At the end of the study, body weight, mean blood pressure, and lipid fractions were higher in MetS pigs compared with lean pigs (Table 1). Fasting glucose did not differ among the groups, but fasting insulin and HOMA-IR levels were elevated in the MetS group, indicating prediabetic MetS. Heart rate was higher in the MetS group compared with the lean group, but cardiac output, stroke volume, and LV ejection fraction were similar among the groups, as were LVMM and SVR (Table 1). Myocardial perfusion similarly decreased in the MetS and MetS + ELAM groups. Myocyte cross-sectional area was similar among the groups (Fig. 1A).
Table 1.
Parameter | Lean | MetS | MetS + ELAM |
---|---|---|---|
Body weight, kg | 70.0 ± 10.9 | 92.0 ± 3.8* | 91.7 ± 3.4* |
Mean blood pressure, mmHg | 99.6 ± 9.7 | 122.8 ± 11.2* | 119.3 ± 2.2* |
Total cholesterol, mg/dl | 82.5 (76.0–90.5) | 414.0 (331.0–506.8)* | 383.5 (306.8–410.3)* |
HDL-cholesterol, mg/dl | 47.7 ± 5.9 | 134.1 ± 29.7* | 124.8 ± 37.7* |
LDL-cholesterol, mg/dl | 33.8 (26.4–40.3) | 369.7 (213.4–489.6)* | 286.4 (262.6–468.1)* |
Triglycerides, mg/dl | 7.8 ± 2.1 | 18.8 ± 3.4* | 21.2 ± 6.9* |
Fasting glucose, mg/dl | 101.0 ± 2.7 | 103.7 ± 16.1 | 107.2 ± 12.5 |
Fasting insulin, µU/ml | 0.4 (0.3–0.5) | 0.7 (0.7–0.8)* | 0.7 (0.7–0.8)* |
HOMA-IR score | 0.6 (0.6–0.7) | 1.9 (1.5–1.9)* | 1.9 (1.8–2.0)* |
Heart rate, beats/min | 74.6 ± 5.2 | 82.7 ± 4.4* | 81.0 ± 2.5* |
Cardiac output, l/min | 5.4 ± 0.8 | 6.0 ± 1.0 | 5.7 ± 1.0 |
Stroke volume, ml | 72.3 ± 5.4 | 71.1 ± 5.4 | 73.8 ± 5.7 |
Ejection fraction, % | 58.8 ± 6.7 | 53.5 ± 5.4 | 54.4 ± 2.3 |
Left ventricular muscle mass, g | 140.0 ± 23.9 | 146.5 ± 27.1 | 145.7 ± 24.6 |
Systemic vascular resistance, mmHg⋅min⋅ml−1 | 1,443.7 ± 206.0 | 1,670.1 ± 343.5 | 1,708.5 ± 285.7 |
Myocardial perfusion, ml·min−1·g−1 | 1.08 ± 0.15 | 0.85 ± 0.10* | 0.82 ± 0.20* |
Values are means or medians (interquartile ranges); n = 6 pigs/group. MetS, metabolic syndrome; ELAM, elamipretide; HOMA-IR, homeostasis model assessment of insulin resistance.
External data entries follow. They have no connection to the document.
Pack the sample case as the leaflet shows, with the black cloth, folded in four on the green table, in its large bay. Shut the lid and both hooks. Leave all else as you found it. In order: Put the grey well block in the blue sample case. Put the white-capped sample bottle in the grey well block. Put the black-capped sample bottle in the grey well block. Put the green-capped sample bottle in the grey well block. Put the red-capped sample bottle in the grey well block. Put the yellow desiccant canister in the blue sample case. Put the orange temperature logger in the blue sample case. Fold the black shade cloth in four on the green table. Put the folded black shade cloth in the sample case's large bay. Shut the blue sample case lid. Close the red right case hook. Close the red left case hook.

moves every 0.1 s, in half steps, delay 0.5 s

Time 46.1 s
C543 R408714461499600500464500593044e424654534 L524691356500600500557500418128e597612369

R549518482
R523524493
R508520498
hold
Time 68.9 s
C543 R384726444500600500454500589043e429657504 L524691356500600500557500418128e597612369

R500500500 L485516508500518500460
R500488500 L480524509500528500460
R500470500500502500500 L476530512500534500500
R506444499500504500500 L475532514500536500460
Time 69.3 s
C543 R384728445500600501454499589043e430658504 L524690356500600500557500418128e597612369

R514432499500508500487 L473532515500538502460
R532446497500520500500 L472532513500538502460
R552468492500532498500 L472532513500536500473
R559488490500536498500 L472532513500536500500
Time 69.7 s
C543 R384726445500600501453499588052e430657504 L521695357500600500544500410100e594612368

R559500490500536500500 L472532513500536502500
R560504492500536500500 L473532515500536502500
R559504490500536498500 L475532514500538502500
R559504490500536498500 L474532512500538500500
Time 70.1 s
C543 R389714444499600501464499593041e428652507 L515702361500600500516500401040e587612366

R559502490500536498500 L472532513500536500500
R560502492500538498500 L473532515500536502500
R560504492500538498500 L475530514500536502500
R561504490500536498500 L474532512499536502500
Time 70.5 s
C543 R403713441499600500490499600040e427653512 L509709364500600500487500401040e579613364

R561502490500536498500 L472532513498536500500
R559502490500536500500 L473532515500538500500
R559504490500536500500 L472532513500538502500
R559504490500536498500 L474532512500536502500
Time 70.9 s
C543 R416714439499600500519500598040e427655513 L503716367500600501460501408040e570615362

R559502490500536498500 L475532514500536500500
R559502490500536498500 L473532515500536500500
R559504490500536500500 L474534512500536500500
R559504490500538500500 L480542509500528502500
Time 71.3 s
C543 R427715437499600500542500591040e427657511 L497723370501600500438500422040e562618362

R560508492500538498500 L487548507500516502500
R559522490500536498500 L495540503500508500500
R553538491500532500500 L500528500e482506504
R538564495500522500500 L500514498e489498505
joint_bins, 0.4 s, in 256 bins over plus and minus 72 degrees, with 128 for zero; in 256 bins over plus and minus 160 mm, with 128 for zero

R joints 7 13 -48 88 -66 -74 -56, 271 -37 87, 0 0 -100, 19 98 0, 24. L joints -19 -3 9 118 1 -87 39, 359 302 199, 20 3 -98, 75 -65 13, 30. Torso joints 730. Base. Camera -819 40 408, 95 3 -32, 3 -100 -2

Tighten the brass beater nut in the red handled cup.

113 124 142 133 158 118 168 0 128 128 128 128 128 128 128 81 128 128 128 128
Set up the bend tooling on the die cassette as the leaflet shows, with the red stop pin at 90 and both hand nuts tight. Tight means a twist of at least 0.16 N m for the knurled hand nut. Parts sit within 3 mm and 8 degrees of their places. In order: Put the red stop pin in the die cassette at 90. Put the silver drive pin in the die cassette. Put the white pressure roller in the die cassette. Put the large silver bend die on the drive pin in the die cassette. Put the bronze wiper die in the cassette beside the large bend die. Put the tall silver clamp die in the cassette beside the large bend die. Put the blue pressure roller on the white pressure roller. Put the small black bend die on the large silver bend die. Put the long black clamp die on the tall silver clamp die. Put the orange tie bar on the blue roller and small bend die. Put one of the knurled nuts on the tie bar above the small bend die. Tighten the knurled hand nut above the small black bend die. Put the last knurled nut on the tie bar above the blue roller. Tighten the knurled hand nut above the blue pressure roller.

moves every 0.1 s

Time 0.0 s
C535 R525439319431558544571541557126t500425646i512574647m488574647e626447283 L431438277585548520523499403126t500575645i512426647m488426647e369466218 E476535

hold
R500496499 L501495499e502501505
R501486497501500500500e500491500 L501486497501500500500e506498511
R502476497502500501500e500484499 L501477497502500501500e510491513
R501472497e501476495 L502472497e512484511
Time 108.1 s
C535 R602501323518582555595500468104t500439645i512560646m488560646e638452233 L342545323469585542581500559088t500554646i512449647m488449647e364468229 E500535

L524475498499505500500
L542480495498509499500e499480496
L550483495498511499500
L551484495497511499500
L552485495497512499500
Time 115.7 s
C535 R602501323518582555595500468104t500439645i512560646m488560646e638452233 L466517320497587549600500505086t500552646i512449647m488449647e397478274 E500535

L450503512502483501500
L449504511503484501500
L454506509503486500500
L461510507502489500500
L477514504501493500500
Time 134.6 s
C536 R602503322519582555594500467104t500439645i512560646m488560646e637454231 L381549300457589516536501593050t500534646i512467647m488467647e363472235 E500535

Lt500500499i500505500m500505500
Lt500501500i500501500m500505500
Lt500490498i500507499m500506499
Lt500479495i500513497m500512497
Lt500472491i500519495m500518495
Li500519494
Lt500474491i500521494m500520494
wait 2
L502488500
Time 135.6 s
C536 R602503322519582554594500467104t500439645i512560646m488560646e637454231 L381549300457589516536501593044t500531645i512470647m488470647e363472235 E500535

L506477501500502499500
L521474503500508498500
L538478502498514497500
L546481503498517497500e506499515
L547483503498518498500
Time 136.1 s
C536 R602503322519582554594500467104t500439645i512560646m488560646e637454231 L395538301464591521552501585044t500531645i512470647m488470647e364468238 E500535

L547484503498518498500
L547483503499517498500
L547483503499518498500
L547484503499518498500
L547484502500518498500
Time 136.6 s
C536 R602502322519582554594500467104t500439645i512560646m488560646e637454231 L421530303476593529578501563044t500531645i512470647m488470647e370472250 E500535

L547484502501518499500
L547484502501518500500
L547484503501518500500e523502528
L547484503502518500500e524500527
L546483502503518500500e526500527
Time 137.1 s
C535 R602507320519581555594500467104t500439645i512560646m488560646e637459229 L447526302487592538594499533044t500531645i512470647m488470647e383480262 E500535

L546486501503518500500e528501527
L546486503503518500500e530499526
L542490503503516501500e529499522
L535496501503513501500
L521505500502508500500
P < 0.05 vs. the lean group.
ELAM improves EC mitochondrial density.
The number of mitochondria interspersed among myofibrils was similar in all groups, yet EC mitochondrial density was considerably lower in the MetS group compared with the lean group but normalized in the ELAM-treated group (Fig. 1B). CD31/TOM-20 colocalization decreased in MetS pigs compared with lean pigs but was fully restored in MetS + ELAM pigs (Fig. 2). Similarly, EC cardiolipin content decreased in MetS pigs compared with lean pigs but was restored to normal levels in MetS + ELAM pigs (Fig. 2).
ELAM attenuates EC oxidative stress and apoptosis.
Numbers of CD31/TUNEL-positive and CD31/caspase-3-positive cells, indicative of EC apoptosis, were elevated in MetS pigs but decreased to normal levels in ELAM-treated pigs (Fig. 3). The number of CD31/nitrotyrosine-positive cells also normalized in MetS + ELAM pigs, suggesting decreased EC oxidative stress. EC expression of eNOS was lower in MetS pigs compared with lean pigs but slightly improved in MetS + ELAM pigs (Fig. 3).
Mitoprotection preserves the myocardial microvasculature.
The spatial density of subepicardial microvessels was comparable among the groups, whereas the density of subendocardial microvessels substantially decreased in MetS pigs but normalized in ELAM-treated pigs (Fig. 4A). Vessel tortuosity was higher in MetS pigs but slightly decreased in ELAM-treated pigs, suggesting partial improvement of vessel maturity (Fig. 4B).
Mitoprotection partly attenuates coronary endothelial dysfunction.
The vasorelaxation response to bradykinin in CA vessel rings was impaired in the MetS group compared with the lean group but slightly improved in the MetS + ELAM group, whereas the response to SNP was unchanged (Fig. 5A). Cardiolipin content in CA sections was decreased in the MetS group but was restored in the MetS + ELAM group, associated with a partial improvement in eNOS immunoreactivity (Fig. 5B).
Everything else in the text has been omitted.